The "good part" of the surprises and challenges that Pershing and the industry have faced over the past year is that they have "helped us sort of rethink what we're about and the direction that we're headed," he said.

The surprises "served as a catalyst to rethink again who we are, who we want to be and how to show up for all of our clients out there," he explained. That began with "listening much better and having much more focus, listening to all of you, listening to our colleagues and opening up our minds to think and rethink. [Pershing has] actually been much more inclusive as an organization and as leaders of our organization."

Pershing has also had the "opportunity to sort of catch up on where we really are and direction that we're headed," he said. One of the things he heard several advisors say was it's "sometimes difficult to work across the seams of Pershing, which really caused us to rethink how we were organized and it caused us to think about how can we realign our organization much more to be aligned with the business models that you all have," he said.

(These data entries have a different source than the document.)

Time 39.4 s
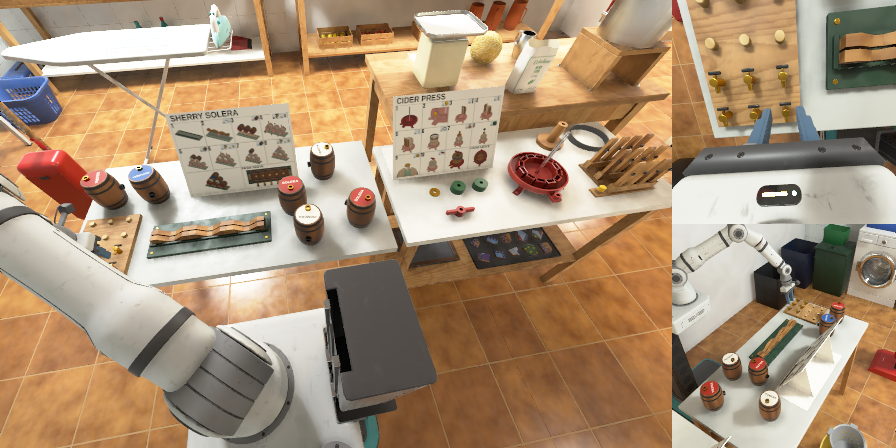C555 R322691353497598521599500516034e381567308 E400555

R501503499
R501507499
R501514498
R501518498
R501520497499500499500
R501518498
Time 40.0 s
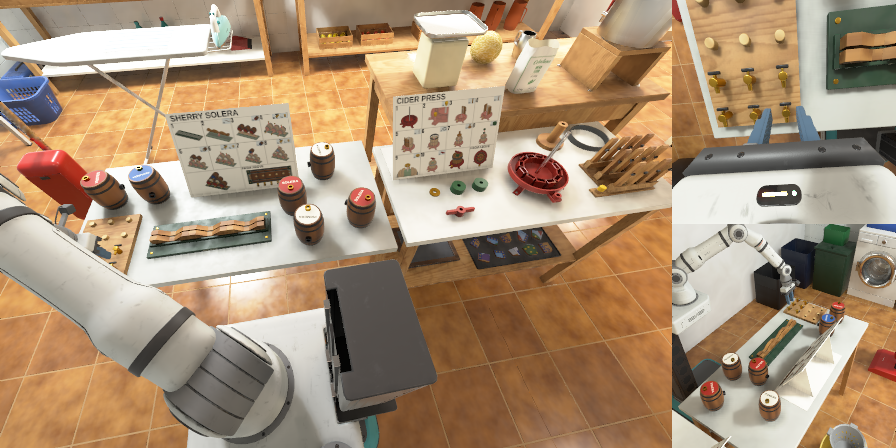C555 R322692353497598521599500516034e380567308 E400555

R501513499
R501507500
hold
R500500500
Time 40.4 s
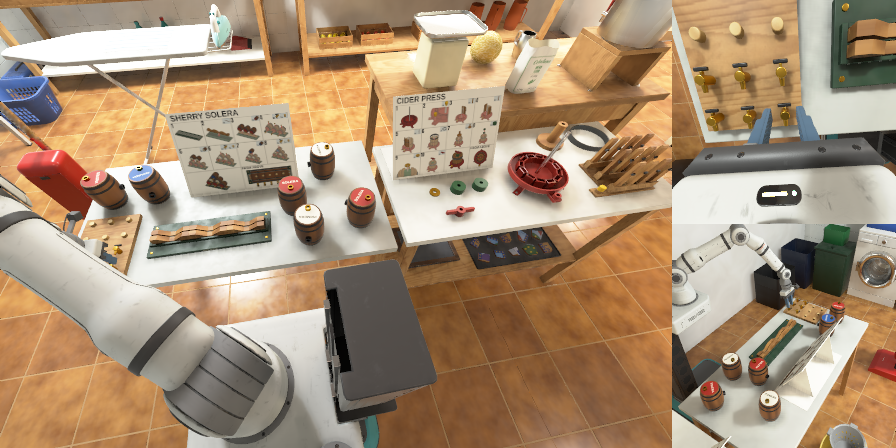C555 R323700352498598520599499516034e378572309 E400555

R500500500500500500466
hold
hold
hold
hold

Another thing that the firm's executives had been thinking about was what's the "best way to bring all of BNY Mellon to our client relationships … so they can compete more effectively," he said. That led to the organizational structure change that Pershing announced earlier this year.

Pershing said in April it was realigning its U.S. business to address shifts it saw "in the marketplace driven by the convergence of business models and the move toward holistic wealth management." As a result, the firm became newly aligned under two main segments — Wealth Solutions and Institutional Solutions — down from three segments, one of which served broker-dealers.

2 Other Challenges

Crowley went on to note the importance of financial literacy while introducing Joan Schwartz, the firm's chief legal officer.

"Three quarters of consumers are struggling with some aspect of their financial lives," Schwartz said. Meanwhile, national student loan debt passed the $1 trillion mark and "Americans are responsible for self-funding their retirement plans as pension plans have become a thing of the past."

The "key" to facing these issues is "empowerment," she said. "Educating the American public on the basics of financial literacy is critical," she said, pointing as examples to basic concepts including budgeting and the power of compound interest.

She also pointed to a major challenge facing the industry, noting 44% of advisors today are over 55 years old, only 10% are under 35, and a third of advisors today plan to exit the business in the next 10 years.

"This is a real threat," she said, "not only to advisors' businesses but to investors' wealth."